Assignment4

library(readxl)
library(ggpubr)

## Loading required package: ggplot2

library(rmarkdown)

Research Question

What is the relationship between how much students study (hours) and their exam score (percentage)?

Part1: Import Dataset

DatasetA <- read_excel("/Users/anupshrestha/Downloads/DatasetA.xlsx")

Part1: Calculate Mean and Standard Deviation

Mean and SD of Independent Variable StudyHours for DatasetA

mean(DatasetA$StudyHours)

## [1] 6.135609

sd(DatasetA$StudyHours)

## [1] 1.369224

Mean and SD of Dependent Variable ExamScore for DatasetA

mean(DatasetA$ExamScore)

## [1] 90.06906

sd(DatasetA$ExamScore)

## [1] 6.795224

#Part 3: Check Normality Histogram for Independent Variable StudyHours for DatasetA

hist(DatasetA$StudyHours,
     main = "StudyHours",
     breaks = 20,
     col = "lightblue",
     border = "white",
     cex.main = 1,
     cex.axis = 1,
     cex.lab = 1)

Histogram for Dependent Variable ExamScore for DatasetA

hist(DatasetA$ExamScore,
     main = "ExamScore",
     breaks = 20,
     col = "lightcoral",
     border = "white",
     cex.main = 1,
     cex.axis = 1,
     cex.lab = 1)

#Part3: Shapiro-Wilk test Shapiro-Wilk test for DatasetA

shapiro.test(DatasetA$StudyHours)

## 
##  Shapiro-Wilk normality test
## 
## data:  DatasetA$StudyHours
## W = 0.99388, p-value = 0.9349

shapiro.test(DatasetA$ExamScore)

## 
##  Shapiro-Wilk normality test
## 
## data:  DatasetA$ExamScore
## W = 0.96286, p-value = 0.006465

since p-value for dependent variable is 0.006465 which is less than .05, spearman correlatioon should be used

#Part4: Correlation Analysis

Correlation analysis for DatasetA

cor.test(DatasetA$StudyHours, DatasetA$ExamScore, method = "spearman")

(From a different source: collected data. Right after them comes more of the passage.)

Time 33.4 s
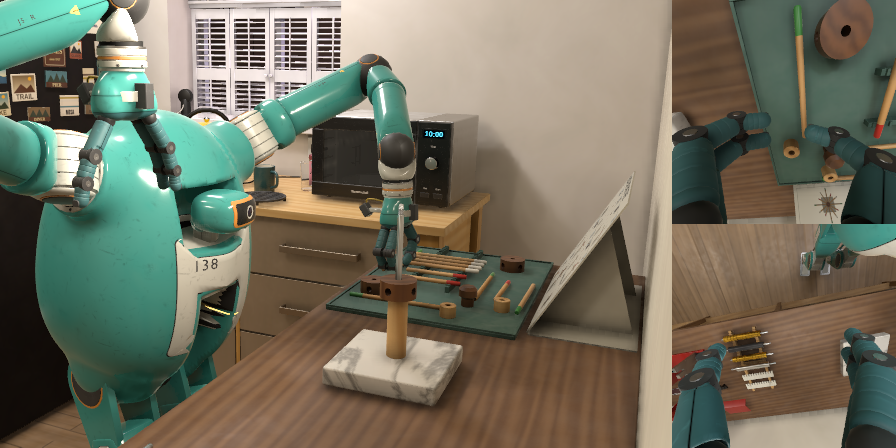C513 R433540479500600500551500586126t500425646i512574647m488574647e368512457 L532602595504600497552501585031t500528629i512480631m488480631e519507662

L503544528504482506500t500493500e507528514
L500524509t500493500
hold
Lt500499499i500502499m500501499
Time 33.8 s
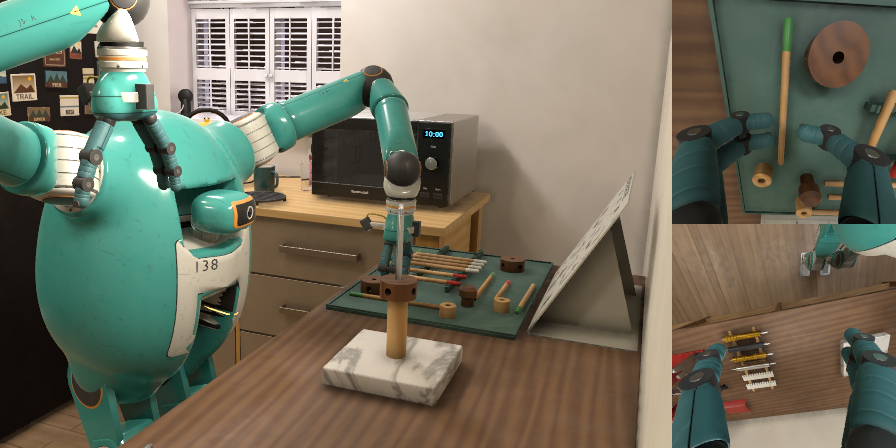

## Warning in cor.test.default(DatasetA$StudyHours, DatasetA$ExamScore, method =
## "spearman"): Cannot compute exact p-value with ties

## 
##  Spearman's rank correlation rho
## 
## data:  DatasetA$StudyHours and DatasetA$ExamScore
## S = 16518, p-value < 2.2e-16
## alternative hypothesis: true rho is not equal to 0
## sample estimates:
##       rho 
## 0.9008825

The Spearman Correlation test was selected because both variables were abnormally distributed according to the histograms and the Shapiro-Wilk tests. The p-value (probability value) is .2.2e-16, which is below .05. This means the results are statistically significant. The alternate hypothesis is supported. The rho-value is 0.9008825. The correlation is positive, which means as Study Hours increases, Exam Score increases. The correlation value is greater -0.50, which means the relationship is strong.

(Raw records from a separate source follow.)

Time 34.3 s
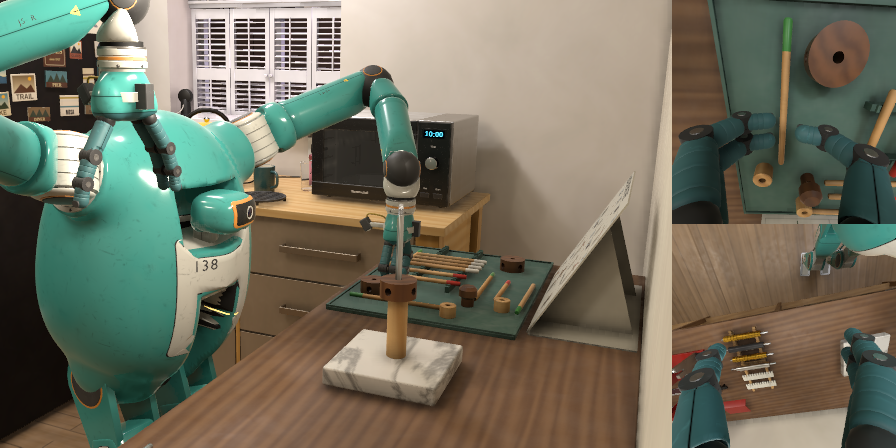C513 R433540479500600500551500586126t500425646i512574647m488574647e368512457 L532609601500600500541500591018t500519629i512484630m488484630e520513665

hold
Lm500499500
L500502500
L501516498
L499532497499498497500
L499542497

#part5: Scatterplots Creating a Scatterplot for DatasetA

ggscatter(
  DatasetA,
  x = "StudyHours",
  y = "ExamScore",
  add = "reg.line",
  xlab = "StudyHours",
  ylab = "ExamScore"
)

The line of best fit is pointing to the top right. This means the diretion of the data is positive. As StudyHours increases, ExamScore increases. The dots closely hug the line. This means there is a strong relationship between the variables. The dots form a straight-line pattern. This means the data is linear. There is possibly no outlier

study Hours (M = 6.14, SD = 1.37) was correlated with Exam Score (M = 90.07, SD = 6.80), ρ(28) = 0.9008825, p = 2.2e-16(very close to 0). The relationship was positive and strong. As the study hour increased, the exam score increased

Research Question

What is the relationship between how much a person uses their phone (hours) and how much they sleep (hours)?

Part1: Import Dataset

DatasetB <- read_excel("/Users/anupshrestha/Downloads/DatasetB.xlsx")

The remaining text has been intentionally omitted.